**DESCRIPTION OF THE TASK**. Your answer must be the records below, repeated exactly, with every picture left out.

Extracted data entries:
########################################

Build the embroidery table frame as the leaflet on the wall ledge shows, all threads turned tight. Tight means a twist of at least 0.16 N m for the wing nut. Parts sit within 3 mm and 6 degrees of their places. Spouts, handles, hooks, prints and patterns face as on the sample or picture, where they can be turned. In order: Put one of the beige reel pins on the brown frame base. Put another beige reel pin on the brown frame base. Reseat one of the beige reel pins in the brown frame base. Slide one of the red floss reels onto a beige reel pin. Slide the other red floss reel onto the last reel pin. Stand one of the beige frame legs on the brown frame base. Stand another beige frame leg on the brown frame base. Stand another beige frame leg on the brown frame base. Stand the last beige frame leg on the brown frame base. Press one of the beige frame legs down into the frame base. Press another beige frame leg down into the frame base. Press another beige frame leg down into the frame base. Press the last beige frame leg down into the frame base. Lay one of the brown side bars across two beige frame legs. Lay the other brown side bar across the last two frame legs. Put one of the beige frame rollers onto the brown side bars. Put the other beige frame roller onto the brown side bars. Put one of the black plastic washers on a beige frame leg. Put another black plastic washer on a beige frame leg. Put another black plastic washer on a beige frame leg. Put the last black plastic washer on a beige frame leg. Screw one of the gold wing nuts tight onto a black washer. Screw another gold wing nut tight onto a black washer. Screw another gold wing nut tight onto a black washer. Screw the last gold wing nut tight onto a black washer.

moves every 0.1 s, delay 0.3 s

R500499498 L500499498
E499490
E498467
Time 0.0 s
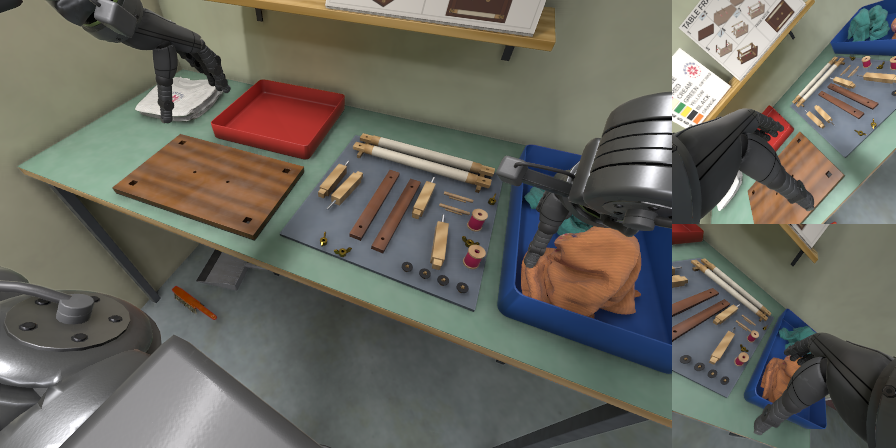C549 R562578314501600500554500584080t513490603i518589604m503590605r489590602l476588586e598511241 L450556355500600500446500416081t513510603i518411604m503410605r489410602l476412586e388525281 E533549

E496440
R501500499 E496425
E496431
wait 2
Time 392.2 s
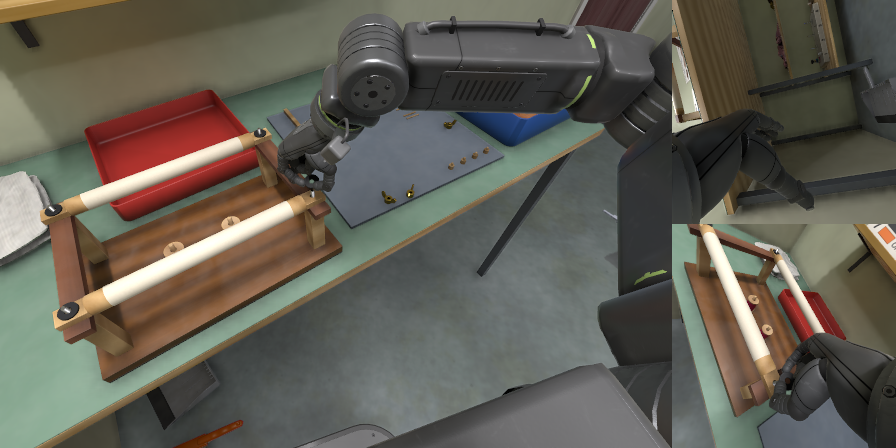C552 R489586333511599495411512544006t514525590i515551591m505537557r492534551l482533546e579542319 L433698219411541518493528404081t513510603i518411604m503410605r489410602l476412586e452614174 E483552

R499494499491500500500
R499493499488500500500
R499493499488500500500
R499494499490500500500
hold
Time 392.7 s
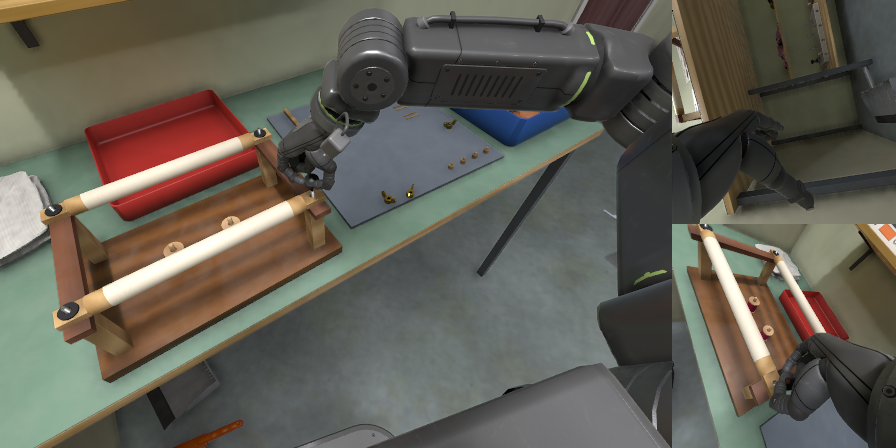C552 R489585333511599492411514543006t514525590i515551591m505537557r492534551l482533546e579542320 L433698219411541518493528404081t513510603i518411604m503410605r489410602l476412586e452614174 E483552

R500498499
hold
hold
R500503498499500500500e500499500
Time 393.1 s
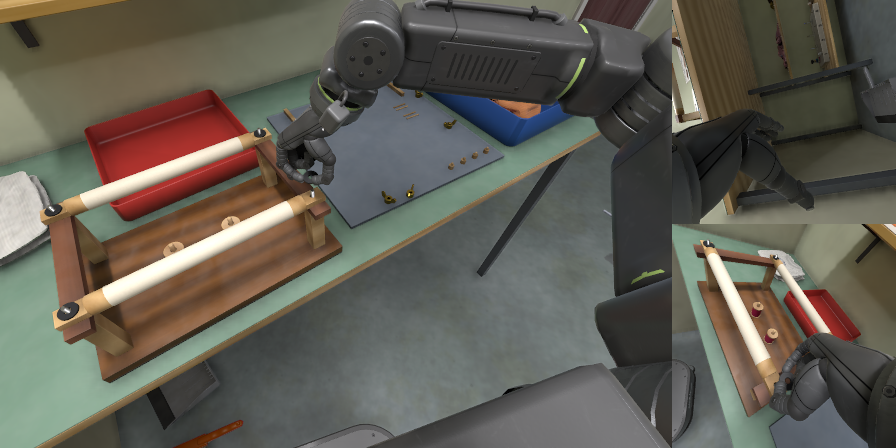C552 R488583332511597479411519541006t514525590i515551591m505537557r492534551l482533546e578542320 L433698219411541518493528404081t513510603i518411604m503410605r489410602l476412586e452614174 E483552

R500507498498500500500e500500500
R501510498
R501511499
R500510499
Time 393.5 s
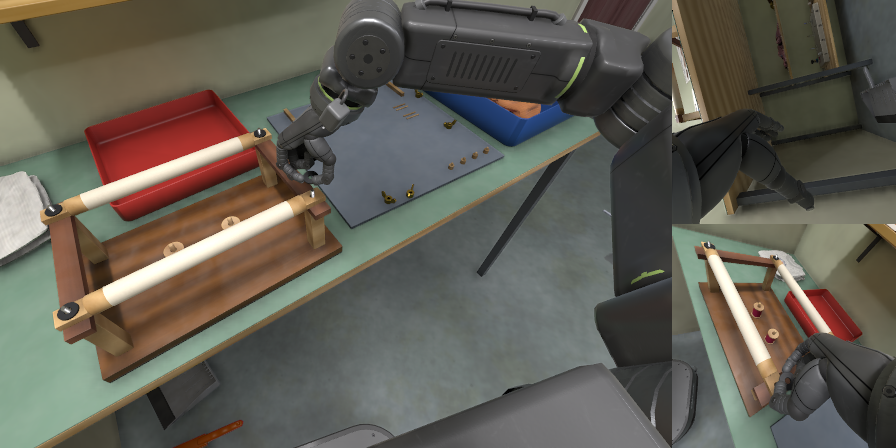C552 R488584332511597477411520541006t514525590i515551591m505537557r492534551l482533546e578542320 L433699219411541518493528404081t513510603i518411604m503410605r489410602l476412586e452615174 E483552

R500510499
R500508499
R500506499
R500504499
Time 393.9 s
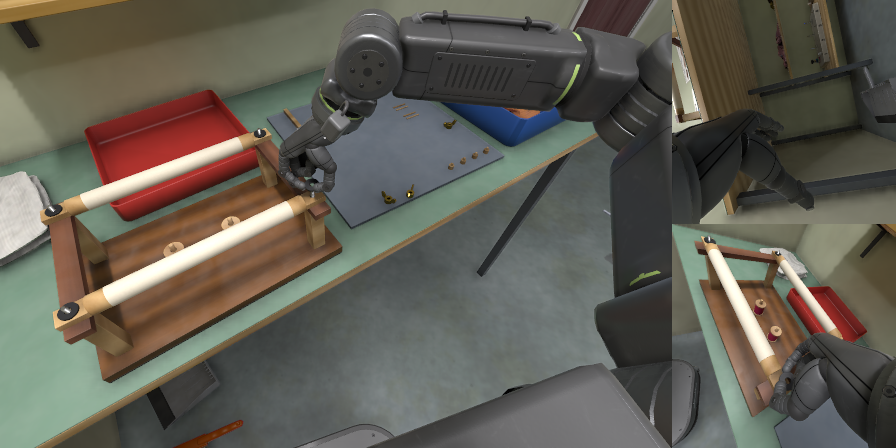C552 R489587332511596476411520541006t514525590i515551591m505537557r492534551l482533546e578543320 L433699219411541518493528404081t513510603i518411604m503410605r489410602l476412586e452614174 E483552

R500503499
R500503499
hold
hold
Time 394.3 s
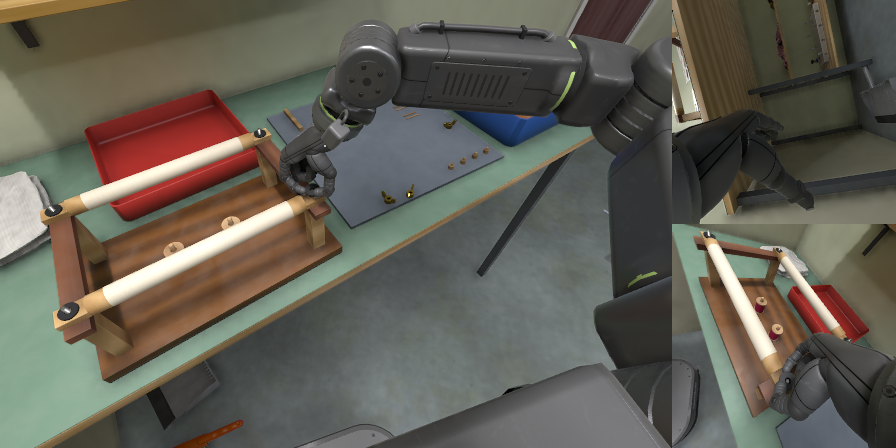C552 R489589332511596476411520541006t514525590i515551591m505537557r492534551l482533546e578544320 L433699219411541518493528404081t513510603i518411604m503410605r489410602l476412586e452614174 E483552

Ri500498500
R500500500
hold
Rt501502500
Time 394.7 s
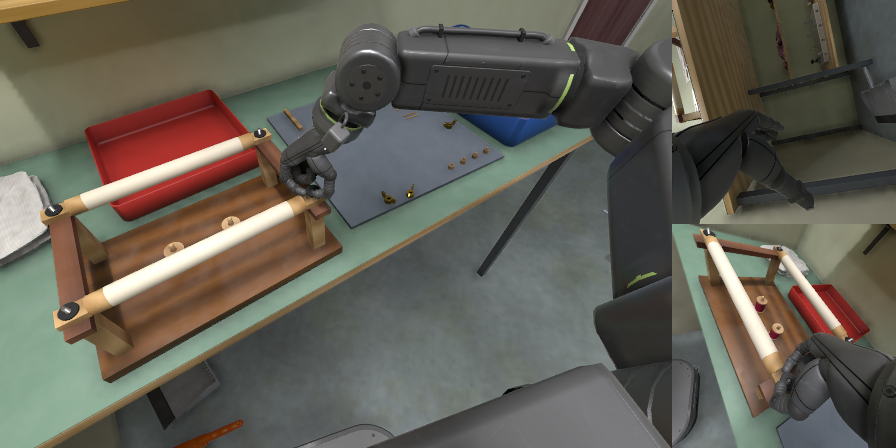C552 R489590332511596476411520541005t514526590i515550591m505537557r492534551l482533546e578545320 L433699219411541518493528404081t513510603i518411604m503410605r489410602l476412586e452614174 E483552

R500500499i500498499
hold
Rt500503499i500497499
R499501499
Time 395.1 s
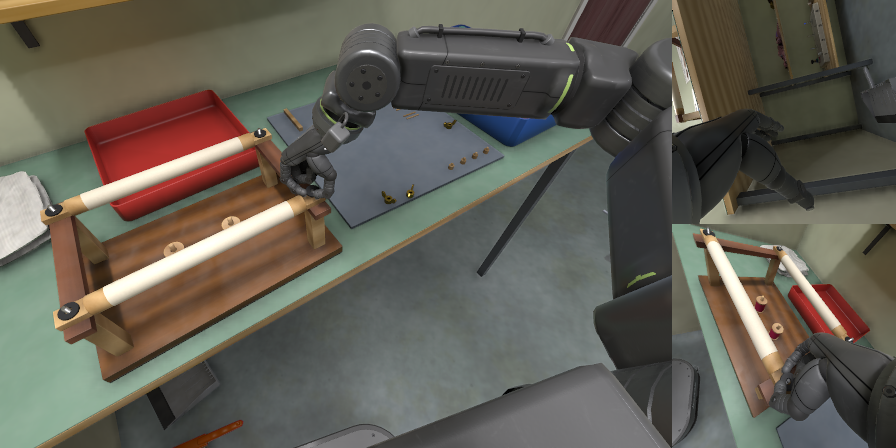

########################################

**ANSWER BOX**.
Build the embroidery table frame as the leaflet on the wall ledge shows, all threads turned tight. Tight means a twist of at least 0.16 N m for the wing nut. Parts sit within 3 mm and 6 degrees of their places. Spouts, handles, hooks, prints and patterns face as on the sample or picture, where they can be turned. In order: Put one of the beige reel pins on the brown frame base. Put another beige reel pin on the brown frame base. Reseat one of the beige reel pins in the brown frame base. Slide one of the red floss reels onto a beige reel pin. Slide the other red floss reel onto the last reel pin. Stand one of the beige frame legs on the brown frame base. Stand another beige frame leg on the brown frame base. Stand another beige frame leg on the brown frame base. Stand the last beige frame leg on the brown frame base. Press one of the beige frame legs down into the frame base. Press another beige frame leg down into the frame base. Press another beige frame leg down into the frame base. Press the last beige frame leg down into the frame base. Lay one of the brown side bars across two beige frame legs. Lay the other brown side bar across the last two frame legs. Put one of the beige frame rollers onto the brown side bars. Put the other beige frame roller onto the brown side bars. Put one of the black plastic washers on a beige frame leg. Put another black plastic washer on a beige frame leg. Put another black plastic washer on a beige frame leg. Put the last black plastic washer on a beige frame leg. Screw one of the gold wing nuts tight onto a black washer. Screw another gold wing nut tight onto a black washer. Screw another gold wing nut tight onto a black washer. Screw the last gold wing nut tight onto a black washer.

moves every 0.1 s, delay 0.3 s

R500499498 L500499498
E499490
E498467
Time 0.0 s
C549 R562578314501600500554500584080t513490603i518589604m503590605r489590602l476588586e598511241 L450556355500600500446500416081t513510603i518411604m503410605r489410602l476412586e388525281 E533549

E496440
R501500499 E496425
E496431
wait 2
Time 392.2 s
C552 R489586333511599495411512544006t514525590i515551591m505537557r492534551l482533546e579542319 L433698219411541518493528404081t513510603i518411604m503410605r489410602l476412586e452614174 E483552

R499494499491500500500
R499493499488500500500
R499493499488500500500
R499494499490500500500
hold
Time 392.7 s
C552 R489585333511599492411514543006t514525590i515551591m505537557r492534551l482533546e579542320 L433698219411541518493528404081t513510603i518411604m503410605r489410602l476412586e452614174 E483552

R500498499
hold
hold
R500503498499500500500e500499500
Time 393.1 s
C552 R488583332511597479411519541006t514525590i515551591m505537557r492534551l482533546e578542320 L433698219411541518493528404081t513510603i518411604m503410605r489410602l476412586e452614174 E483552

R500507498498500500500e500500500
R501510498
R501511499
R500510499
Time 393.5 s
C552 R488584332511597477411520541006t514525590i515551591m505537557r492534551l482533546e578542320 L433699219411541518493528404081t513510603i518411604m503410605r489410602l476412586e452615174 E483552

R500510499
R500508499
R500506499
R500504499
Time 393.9 s
C552 R489587332511596476411520541006t514525590i515551591m505537557r492534551l482533546e578543320 L433699219411541518493528404081t513510603i518411604m503410605r489410602l476412586e452614174 E483552

R500503499
R500503499
hold
hold
Time 394.3 s
C552 R489589332511596476411520541006t514525590i515551591m505537557r492534551l482533546e578544320 L433699219411541518493528404081t513510603i518411604m503410605r489410602l476412586e452614174 E483552

Ri500498500
R500500500
hold
Rt501502500
Time 394.7 s
C552 R489590332511596476411520541005t514526590i515550591m505537557r492534551l482533546e578545320 L433699219411541518493528404081t513510603i518411604m503410605r489410602l476412586e452614174 E483552

R500500499i500498499
hold
Rt500503499i500497499
R499501499
Time 395.1 s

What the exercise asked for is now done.